Of course, as a gay man who doesn't plan on dating until he's at least 25 years of age, being with a guy with few partners seem painfully unlikely...
 

CrimsonBlaze

New member
Aug 29, 2011
2,252
0
0
It all comes down to your own personal beliefs, religion, and/or spirituality.

If you find virginity as a sacred state of being, then more power to you. If you can't wait to get rid of it, then happy trails.

I certainly wouldn't make a judgment call on anyone based solely on whether they still had their virginity in tact.
 
Sep 24, 2008
2,460
0
0
so, yeah. I'll be that guy.

Given that this is the internet, we're pumped full of hormones with our food, and we have an overly sexed but repressive culture... I'm going to assume the vast majority of us been to a porn site or a thousand.

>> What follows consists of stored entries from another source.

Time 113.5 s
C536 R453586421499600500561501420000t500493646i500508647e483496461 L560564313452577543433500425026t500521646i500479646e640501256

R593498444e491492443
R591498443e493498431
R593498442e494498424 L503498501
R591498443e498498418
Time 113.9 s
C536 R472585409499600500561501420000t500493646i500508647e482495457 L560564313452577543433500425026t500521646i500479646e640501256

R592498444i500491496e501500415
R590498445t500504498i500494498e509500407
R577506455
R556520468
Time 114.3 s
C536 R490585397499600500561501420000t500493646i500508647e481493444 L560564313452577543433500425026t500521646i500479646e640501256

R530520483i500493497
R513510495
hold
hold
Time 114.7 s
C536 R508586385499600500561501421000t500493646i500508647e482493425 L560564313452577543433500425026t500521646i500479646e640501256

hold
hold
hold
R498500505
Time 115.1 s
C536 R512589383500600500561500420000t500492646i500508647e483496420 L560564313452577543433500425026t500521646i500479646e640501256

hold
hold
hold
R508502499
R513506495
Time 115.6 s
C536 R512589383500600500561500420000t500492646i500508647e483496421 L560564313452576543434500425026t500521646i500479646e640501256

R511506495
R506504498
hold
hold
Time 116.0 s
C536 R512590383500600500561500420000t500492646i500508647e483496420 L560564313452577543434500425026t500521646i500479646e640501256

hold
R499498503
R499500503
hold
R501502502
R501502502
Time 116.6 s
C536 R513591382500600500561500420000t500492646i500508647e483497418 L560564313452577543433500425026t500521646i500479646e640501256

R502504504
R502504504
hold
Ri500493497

Have you read the titles of these things? They are a turn off, disgusting, and a good window into the mindsets of people. Vile names for the women, sometimes for the men, deplorable acts... it's why I like Amateur. Amateur usually contains people who want each other and are expressing it in a manner that I can appreciate.

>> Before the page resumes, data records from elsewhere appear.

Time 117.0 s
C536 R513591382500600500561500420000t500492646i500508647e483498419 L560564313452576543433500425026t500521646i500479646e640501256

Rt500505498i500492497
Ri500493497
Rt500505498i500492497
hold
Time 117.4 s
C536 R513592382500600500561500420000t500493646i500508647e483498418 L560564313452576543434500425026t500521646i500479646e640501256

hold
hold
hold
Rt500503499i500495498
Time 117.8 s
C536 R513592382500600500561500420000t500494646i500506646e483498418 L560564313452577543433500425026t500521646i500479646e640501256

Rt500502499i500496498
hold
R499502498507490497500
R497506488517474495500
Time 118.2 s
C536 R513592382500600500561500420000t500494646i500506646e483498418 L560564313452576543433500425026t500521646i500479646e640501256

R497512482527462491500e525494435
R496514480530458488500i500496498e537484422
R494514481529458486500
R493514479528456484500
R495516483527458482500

Regardless, It's surprising how much you'll see 'innocent' combined with 'wh*re' or 'dirty' or whatever. It seems to be a legit sexual fantasy that a person's penis is the key to sexual wanton abandon. You were innocent and pure and nice before me. Now you're a slave to sex because I got there first and showed you how good it could be.

Anyone remember the counters to when Mary Kate and Ashley Olsen became legal? there were TONS of those counters. And not just for them. I think a good deal of the disney stars growing up as well. I also think there's the 'you never forget your first' concept.

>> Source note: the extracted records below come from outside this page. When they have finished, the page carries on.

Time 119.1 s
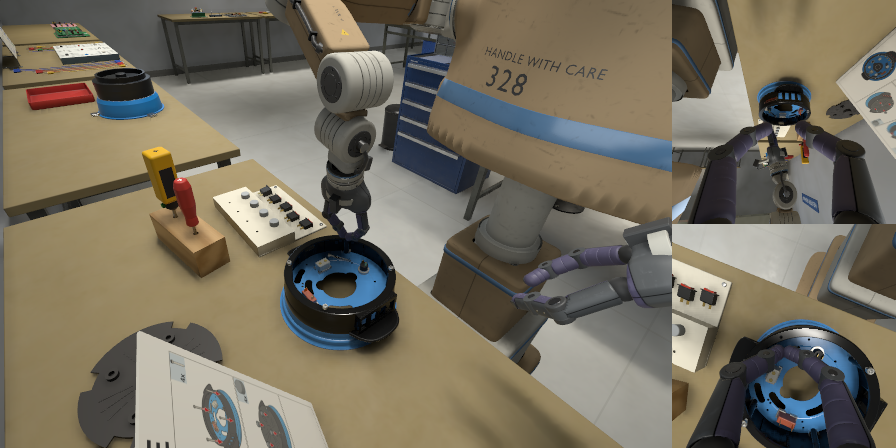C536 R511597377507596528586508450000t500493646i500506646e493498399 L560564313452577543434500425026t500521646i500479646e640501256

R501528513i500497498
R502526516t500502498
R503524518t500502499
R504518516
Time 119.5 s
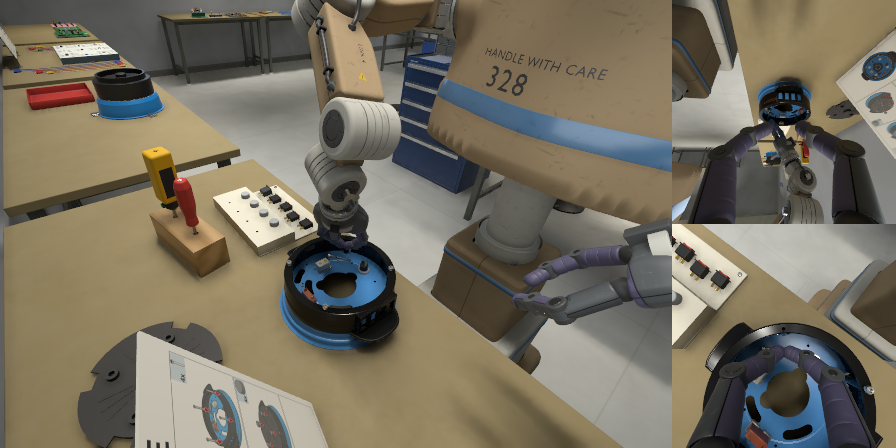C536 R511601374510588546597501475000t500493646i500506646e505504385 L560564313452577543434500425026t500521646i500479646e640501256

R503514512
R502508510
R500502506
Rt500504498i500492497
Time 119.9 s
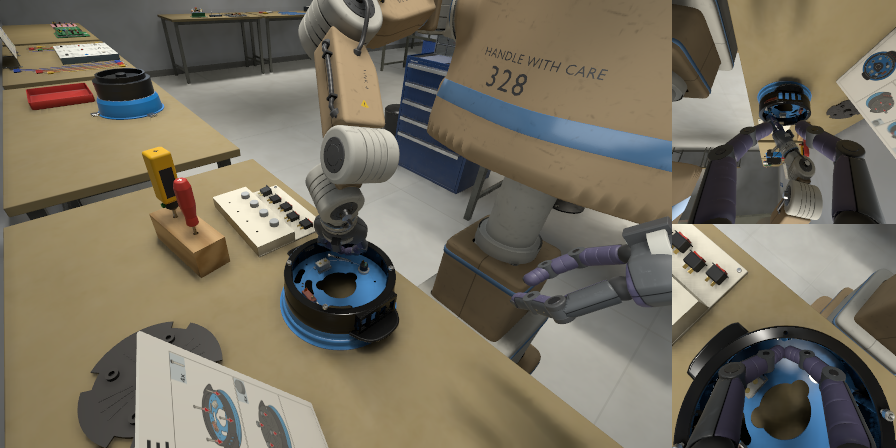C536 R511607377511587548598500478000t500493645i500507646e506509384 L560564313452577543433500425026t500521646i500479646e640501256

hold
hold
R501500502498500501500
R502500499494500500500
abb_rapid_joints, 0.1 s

Basically, I think people obsess about innocence and purity as a power thing. Either they get a powerful feeling thinking they affected your life by taking it from you or changing you from pure to always wanting sex with them, or because they like to kick people when they are down with virtues and morals they don't even want to follow themselves. It's amazing how many people who had sex look down on people who just had sex.
 

lacktheknack

Je suis joined jewels.
Jan 19, 2009
19,305
0
0
Lord Garnaat said:
The way I see sex before marriage is this: I would prefer people didn't, but there isn't anything that can be done to stop it. If I met a girl whom I genuinely loved, and it turned out she wasn't a virgin, I would look past it because it isn't overly important. I feel that sleeping around is an unnecessary complication, but I wouldn't let it get in the way of things that are more crucial to a happy relationship than that.
This.

I'm perfectly fine (and actively strive) to remain a virgin until the right one shows up, because I highly value monogamy. I'm wolf-like that way.

It has little to do with innocence and more to do with commitment, but that's not what the OP is trying to get at. In terms of innocence... well, no one's truly innocent, so why does it matter?
 

Daveman

has tits and is on fire
Jan 8, 2009
4,201
0
0
I do find it amusing when people suggest it'll be terrible if she's not a virgin, or been around the block a few times, because the girl won't be as tight downstairs. Personal experience has told me that tight is generally uncomfortable and you have to be pretty arrogant to think you're definitely going to have difficulty fitting it in. I mean it's impressive but also kinda sad, in the same way as somebody having to duck every time they go through a door.